Social networks, Phil Collins, coffee and cigarettes
Ephemeral Reviews, Essays and Opinions s°02.ep10 - 2020.05.19
Thanks to the combination of a pandemic that highlighted new social needs, and a work environment now more open to “consumerized” social interactions, 2020 could mark the beginning of a new social era - it’s about time, since the heavyweight social platforms were mostly created in the 2000s. Link (T)
A social buying experience that works: that’s what the Chinese ecommerce service Pinduoduo has managed to nail. Founded in 2015, it generated $144bn in sales through its platform last year. Link (T)
It’s been a while since we last saw a new social network darling flower. Clubhouse just closed its Series A with a $100 million valuation - and the app, still on private beta, isn’t even on the stores yet. The startup is aiming at a new frontier: voice. Digital Freemasonry? A mix between a podcast and a party? Live chats with celebrities like Beyoncé? Pay attention, it looks like this app embryonically encompasses the “4th dimension” identified by Max Read from The New Yorker to describe Facebook: “like a four-dimensional object, we catch slices of it when it passes through the three-dimensional world we recognize”. Link (S)
Facebook, that gigantic four-dimensional object again. In his biography of Zuckerberg, Julien Le Bot develops the idea that Mark (a Roman emperor’s name, who named his own children Maxima and August, other emperors’ names) has an imperial more than an entrepreneurial or political project with Facebook. That could explain the way he accepted to share the power with Facebook’s senate oversight board and compensate its slaves moderators. (S)
Tom set the tone in our previous edition with his essay on Justice and Daft Punk, looking for where the original creators really are.
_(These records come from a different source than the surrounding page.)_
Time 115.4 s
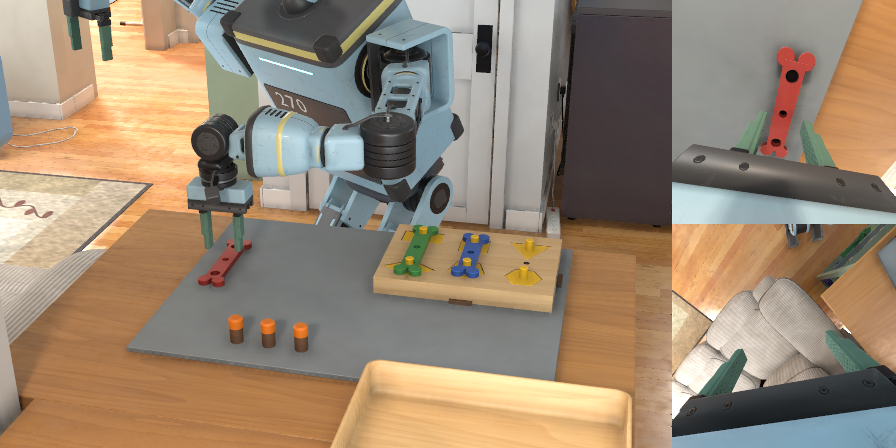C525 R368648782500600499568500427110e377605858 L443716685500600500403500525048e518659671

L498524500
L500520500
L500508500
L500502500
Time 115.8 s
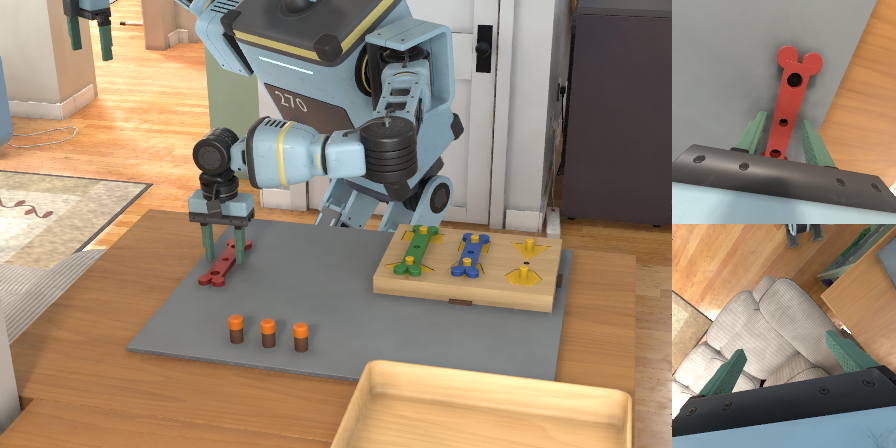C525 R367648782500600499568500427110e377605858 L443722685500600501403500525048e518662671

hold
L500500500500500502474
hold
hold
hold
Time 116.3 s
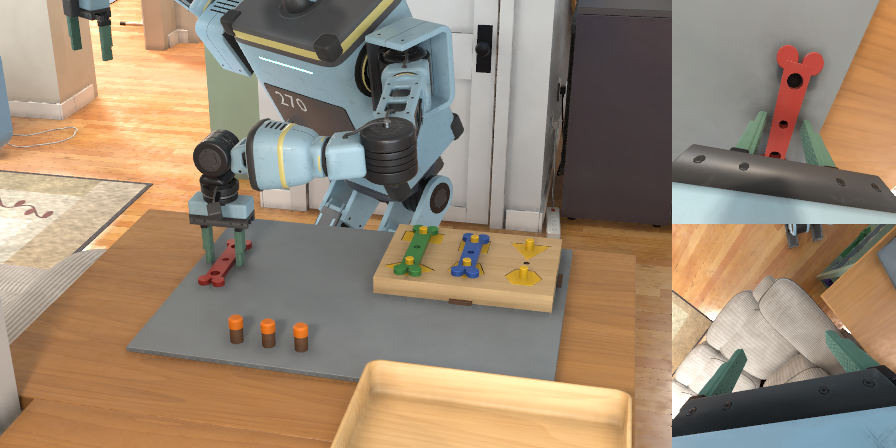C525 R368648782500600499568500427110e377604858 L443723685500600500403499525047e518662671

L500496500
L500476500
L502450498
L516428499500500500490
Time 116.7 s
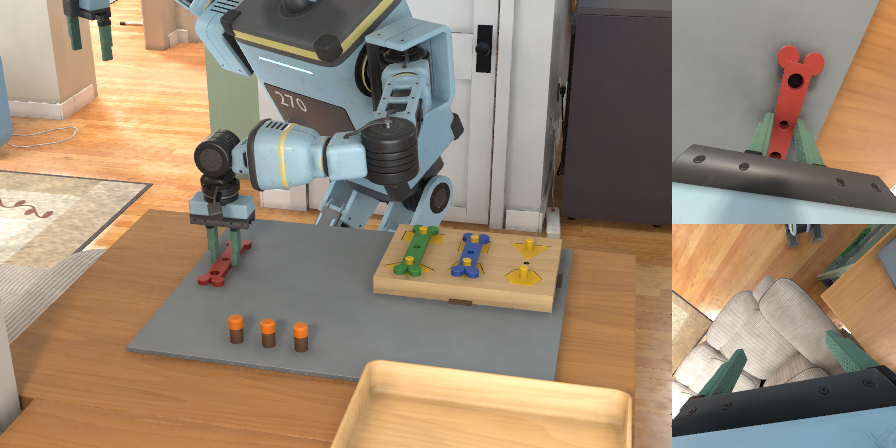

Be it because of spring or the lockdown, or perhaps because of the lockdown in the spring, one thing is for sure: there is creativity in the air right now. As Phil Collins would sing (I can feel it in the air, oh lord). There is so much creativity in the air the Genesis drummer is actually inspiring me - now that is one thing I would never have imagined.
This week in the Quartz newsletter I read: Phil Collins was the only musician at Live Aid in 1985 who appeared on both the London and Philadelphia stages. He took a helicopter from Wembley to Heathrow Airport, a transcontinental supersonic Concorde jet from London to Philly, and then a helicopter to the stage in Philadelphia upon landing.
It is crazy to think how much everything has changed and how far we’ve been moving back and forth on the axis of progress over 35 years. From Third World famine to covid-19, from a pre-globalization to a post-globalization plague, from Concorde, supersonic aircraft to airlines bankruptcies, … But what about art?
I must confess I am absolutely fed up with concerts at home and lockdown diaries and I wonder why businesses have shown so much creativity while artists seemed… dry and wiped out by teenagers on TikTok.
So where is creativity locked down these days?
1) creativity has gone somewhere else
We’ve been using the rock star qualifier in the Tech industry for years now, Dr Dre made hundreds of millions selling his startup to Apple rather than producing music.
The Pet Shop Boys (yet another 1980’s Pop Music glory) got me thinking with their last album release earlier this year. Without bitterness, the English synth-pop duo highlighted bands that disappeared in the two past decades. “Creative people are elsewhere. Often in tech. Or practicing more solitary activities. There is something about art schools too.”
With the shutdown of art venues everywhere, Epic’s Fortnite and Nintendo’s Animal Crossing, which I have been commenting on here in every Stéréo issue, have become the epicenter of many creations. It wasn’t Wembley or la Scala for sure.
We all saw this joke about who led the digital transformation in our organizations, a) CEO b) CDO c) Covid. The world of culture and its economy were for many reasons in a power balance with the digital economy and covid didn’t accelerate its transformation but scaled its weaknesses. As Woody Allen just said, we are living a strange moment in which we may not be able to support emerging Nouvelle Vague directors but in which we’ll see François Truffaut’s movies join Netflix’ voracious catalog.
2) real creativity is not on demand
But masterpieces need time. And if our 2020’s Picassos have not shown their Guernicas to the world yet, we may doubt Travis Scott’s Fornite gig last month will make history like the Live Aid did in 1985.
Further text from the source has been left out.